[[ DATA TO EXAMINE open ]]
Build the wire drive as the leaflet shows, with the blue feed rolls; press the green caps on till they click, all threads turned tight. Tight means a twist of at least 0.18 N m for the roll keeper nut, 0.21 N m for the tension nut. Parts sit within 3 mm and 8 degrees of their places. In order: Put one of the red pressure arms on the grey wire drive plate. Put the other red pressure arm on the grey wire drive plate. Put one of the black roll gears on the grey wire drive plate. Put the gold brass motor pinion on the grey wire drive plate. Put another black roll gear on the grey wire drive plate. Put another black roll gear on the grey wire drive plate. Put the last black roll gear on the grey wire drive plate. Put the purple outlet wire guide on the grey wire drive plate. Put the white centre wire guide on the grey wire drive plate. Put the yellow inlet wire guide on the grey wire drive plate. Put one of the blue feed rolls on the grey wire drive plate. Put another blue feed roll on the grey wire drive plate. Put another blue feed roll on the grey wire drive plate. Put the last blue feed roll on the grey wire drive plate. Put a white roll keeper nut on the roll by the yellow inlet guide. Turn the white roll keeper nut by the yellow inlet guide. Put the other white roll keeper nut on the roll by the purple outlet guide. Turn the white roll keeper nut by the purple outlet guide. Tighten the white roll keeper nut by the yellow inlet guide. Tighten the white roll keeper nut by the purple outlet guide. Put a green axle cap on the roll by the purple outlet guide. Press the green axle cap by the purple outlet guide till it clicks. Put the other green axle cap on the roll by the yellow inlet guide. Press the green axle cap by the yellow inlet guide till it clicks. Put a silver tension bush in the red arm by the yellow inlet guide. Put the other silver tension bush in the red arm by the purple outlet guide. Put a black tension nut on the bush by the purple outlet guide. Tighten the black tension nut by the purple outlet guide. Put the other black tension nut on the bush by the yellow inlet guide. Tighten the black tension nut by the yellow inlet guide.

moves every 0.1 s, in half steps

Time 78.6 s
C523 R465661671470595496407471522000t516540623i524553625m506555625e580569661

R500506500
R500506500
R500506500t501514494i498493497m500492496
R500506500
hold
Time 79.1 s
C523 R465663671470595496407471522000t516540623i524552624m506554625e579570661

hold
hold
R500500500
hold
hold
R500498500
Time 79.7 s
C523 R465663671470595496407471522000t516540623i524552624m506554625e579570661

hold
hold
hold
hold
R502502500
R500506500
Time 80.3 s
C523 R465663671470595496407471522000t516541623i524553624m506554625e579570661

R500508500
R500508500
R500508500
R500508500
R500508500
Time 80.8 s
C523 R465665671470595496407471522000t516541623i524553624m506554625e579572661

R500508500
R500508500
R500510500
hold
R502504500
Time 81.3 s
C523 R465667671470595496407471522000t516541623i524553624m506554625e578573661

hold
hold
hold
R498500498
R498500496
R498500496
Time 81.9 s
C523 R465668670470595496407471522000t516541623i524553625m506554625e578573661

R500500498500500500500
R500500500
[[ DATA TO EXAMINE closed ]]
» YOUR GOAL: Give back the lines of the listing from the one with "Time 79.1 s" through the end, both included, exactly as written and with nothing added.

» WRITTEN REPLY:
Time 79.1 s
C523 R465663671470595496407471522000t516540623i524552624m506554625e579570661

hold
hold
R500500500
hold
hold
R500498500
Time 79.7 s
C523 R465663671470595496407471522000t516540623i524552624m506554625e579570661

hold
hold
hold
hold
R502502500
R500506500
Time 80.3 s
C523 R465663671470595496407471522000t516541623i524553624m506554625e579570661

R500508500
R500508500
R500508500
R500508500
R500508500
Time 80.8 s
C523 R465665671470595496407471522000t516541623i524553624m506554625e579572661

R500508500
R500508500
R500510500
hold
R502504500
Time 81.3 s
C523 R465667671470595496407471522000t516541623i524553624m506554625e578573661

hold
hold
hold
R498500498
R498500496
R498500496
Time 81.9 s
C523 R465668670470595496407471522000t516541623i524553625m506554625e578573661

R500500498500500500500
R500500500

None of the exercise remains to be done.